Database engines is an endlessly interesting topic, and there’s lots more I’d like to write about in this series. Some ideas are:

  • How Postgres stores oversized values – let’s raise a TOAST
  • How Postgres handles concurrency – MVCC is the real MVP
  • How Postgres turns a SQL string into data
  • How Postgres ensures data integrity – where’s WAL

If you’d like me to write about one of these, leave a comment below 🙂

#

Updates

  • 2024-08-05 – Rephrased the explanation of logical decoding based on HN comment from dfox, added explanation of why checksums are all 0 after HN discussion, expanded teaser for future TOAST post.
  • 2024-08-15 – On suggestion of jmholla on HN, replace Python decoding with xxd tool one-liner.
#

Footnotes

  1. Technically, the data directory is whatever you specify in environment variable PGDATA and it’s possible to put some of the cluster config files elsewhere, but the only reason you’d be messing with any of that is if you were hosting multiple clusters on the same machine using different Postgres server instances, which is a more advanced use case than we’re interesting in here.

  2. You might be wondering why the numeric country code is stored as char(3) instead of integer. You could store it as an integer if you want, but – exactly like phone numbers – it doesn’t make any sense to say “Austria ÷ Afghanistan = Antarctica” (even though numerically it’s true) so what’s the point in storing it as an integer? Really it’s still a 3-character identifier, it’s just restricting the available characters to 0-9 instead of a-z as with the alpha-2 and alpha-3 country codes.

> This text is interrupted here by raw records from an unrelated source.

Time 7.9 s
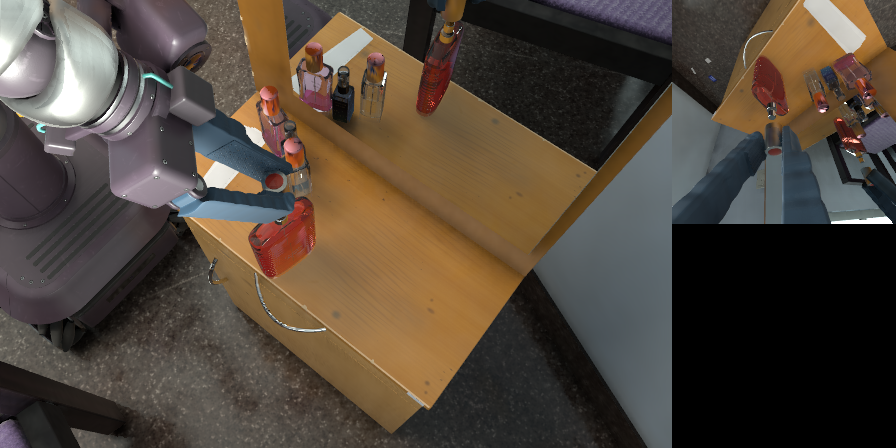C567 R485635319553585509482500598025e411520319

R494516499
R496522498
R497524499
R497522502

  3. The relfilenode may start off equal to oid as we can see here but it will change over time, e.g. after a vacuum full or truncate.

  4. There’s also a filed called {filenode}_init which is used to store initialisation information for unlogged tables, but you won’t see these unless you’re using unlogged tables.

  5. I think this is what the C stands for but I’m not sure.

  6. You can pretend that you’ve never accidentally run a query on prod instead of your local dev database, but we all do it sooner or later.

  7. It’s not, please don’t do this unless you don’t want to be invited back to said parties.